No comprendo a las personas que prefieren una estación a otra; cada una tiene un encanto especial: la dulce melancolía de la caída de las hojas en otoño, el murmullo del mar amigo mientras acaricia las playas en verano, la fuerza de la naturaleza revelándose en las tormentas de invierno o el renacer de la vida en la primavera. Y este preludio viene a cuento del movimiento de nuestro planeta en su órbita; la mayoría de los lectores curiosos saben que el camino de la Tierra alrededor del Sol tiene forma de elipse, y que la estrella no está en el centro, sino en el foco de la elipse; por ello tal vez alguno deduzca que las estaciones se deben al alejamiento o acercamiento al astro rey: se equivoca quien así piense. Durante el invierno la Tierra está más cerca de su estrella y en verano se encuentra en el punto más lejano; la causa de las estaciones no se halla en la mayor o menor cercanía, sino en la  inclinación del eje de rotación del planeta.

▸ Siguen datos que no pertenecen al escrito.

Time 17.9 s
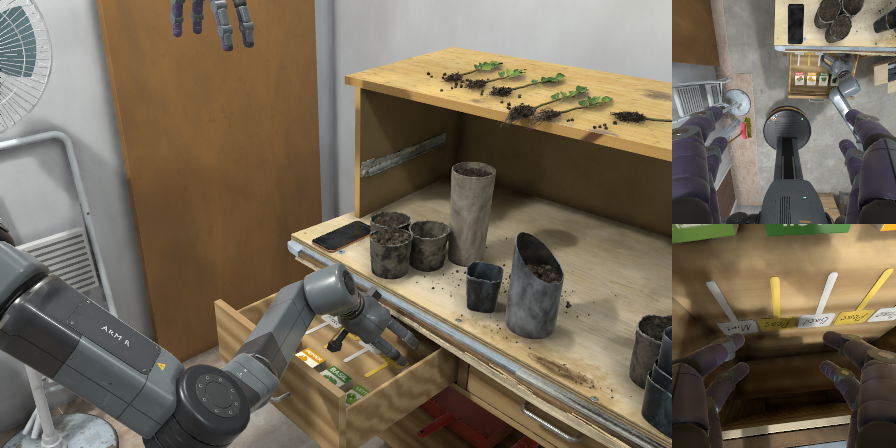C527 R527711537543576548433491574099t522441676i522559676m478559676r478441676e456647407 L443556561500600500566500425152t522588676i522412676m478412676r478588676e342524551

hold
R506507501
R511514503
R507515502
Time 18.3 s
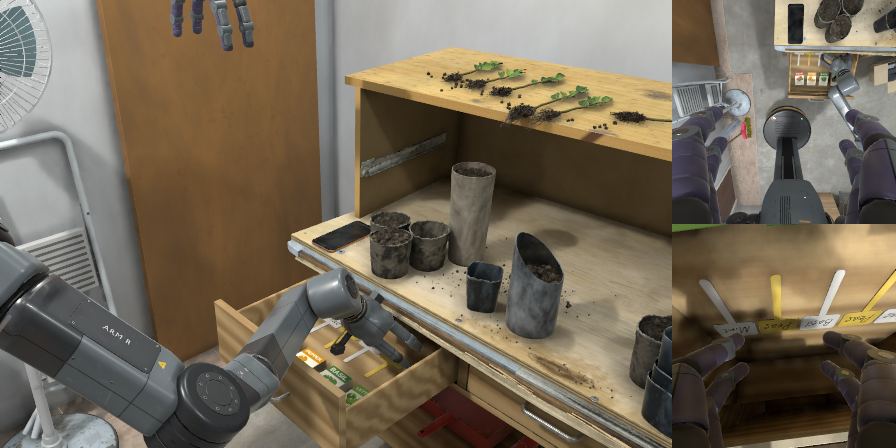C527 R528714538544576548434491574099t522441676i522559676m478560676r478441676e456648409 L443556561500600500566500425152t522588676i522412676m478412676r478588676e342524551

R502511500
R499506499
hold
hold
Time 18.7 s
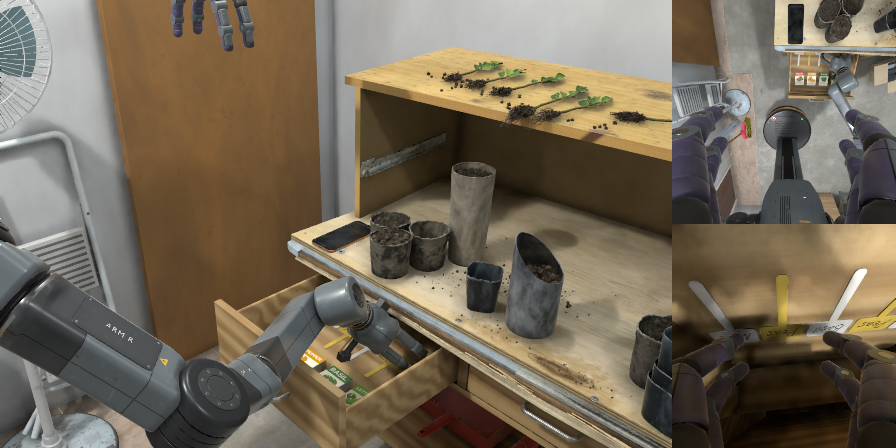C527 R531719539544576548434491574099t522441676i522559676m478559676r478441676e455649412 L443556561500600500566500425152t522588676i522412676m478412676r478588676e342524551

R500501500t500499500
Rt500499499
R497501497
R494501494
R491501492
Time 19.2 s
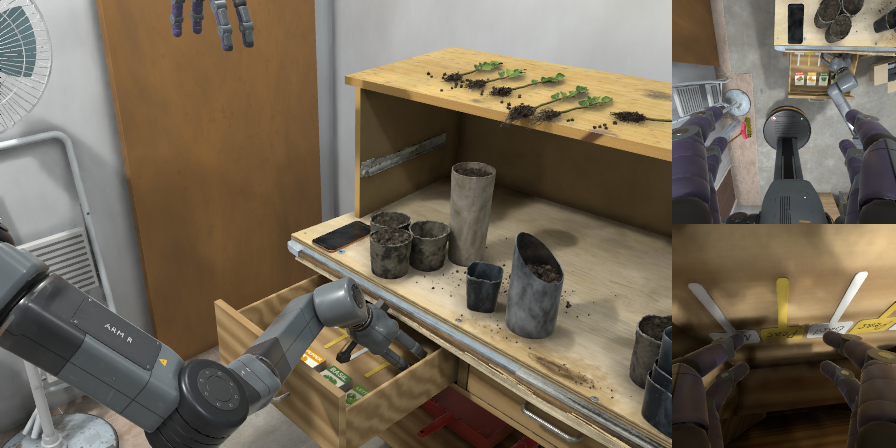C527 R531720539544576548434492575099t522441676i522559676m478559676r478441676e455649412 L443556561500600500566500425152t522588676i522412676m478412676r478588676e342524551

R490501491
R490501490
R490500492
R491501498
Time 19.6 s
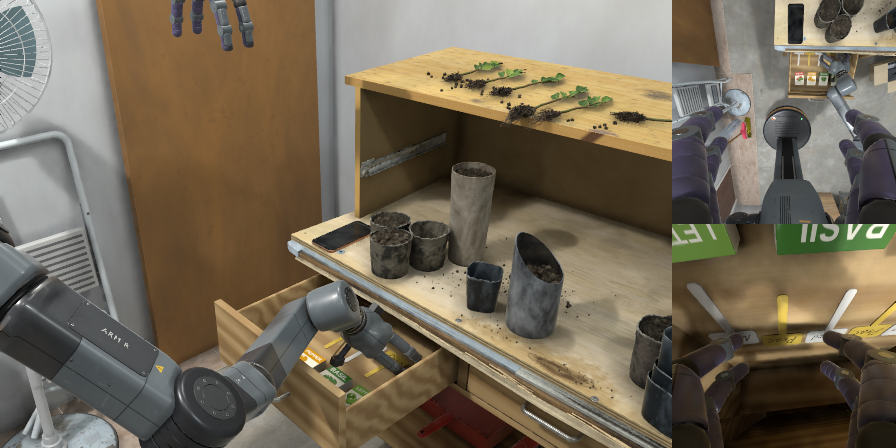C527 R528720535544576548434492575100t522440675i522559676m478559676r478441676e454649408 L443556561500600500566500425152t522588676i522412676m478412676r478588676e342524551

Espero a que el lector despistado se reponga de su sorpresa para continuar. El Sol no está quieto; de la misma manera que los planetas giran alrededor de su estrella, también las estrellas, el Sol incluido, lo hacen en nuestra galaxia. Y no durante un año, ni siquiera durante ciento sesenta y cuatro años, como Neptuno, sino durante algo más de doscientos interminables millones de años. Fíjate bien amigo lector, cuando el Sol se encontraba en la misma región de la galaxia que ahora, en la vuelta anterior, los humanos todavía no existíamos, los dinosaurios eran los señores del planeta. No sólo la nuestra, todas las estrellas que vemos a ojo desnudo y muchas más, aproximadamente, cien mil millones giran respecto al núcleo central de la Vía Láctea. Inevitablemente curioso, me pregunto ¿existirá un ciclo galáctico, equivalente al ciclo terrestre de estaciones? ¿Alguno de los fenómenos geológicos que sucedieron en la Tierra a lo largo de su historia dependió de los distintos ambientes galácticos por los que fue pasando el Sol? ¿Alguna de las extinciones masivas de la vida se relaciona con el paso del sistema solar por algún lugar concreto de la galaxia?
Me encanta tenderme en el campo durante una cálida noche de verano, contemplar las estrellas, y dejar vagar la imaginación.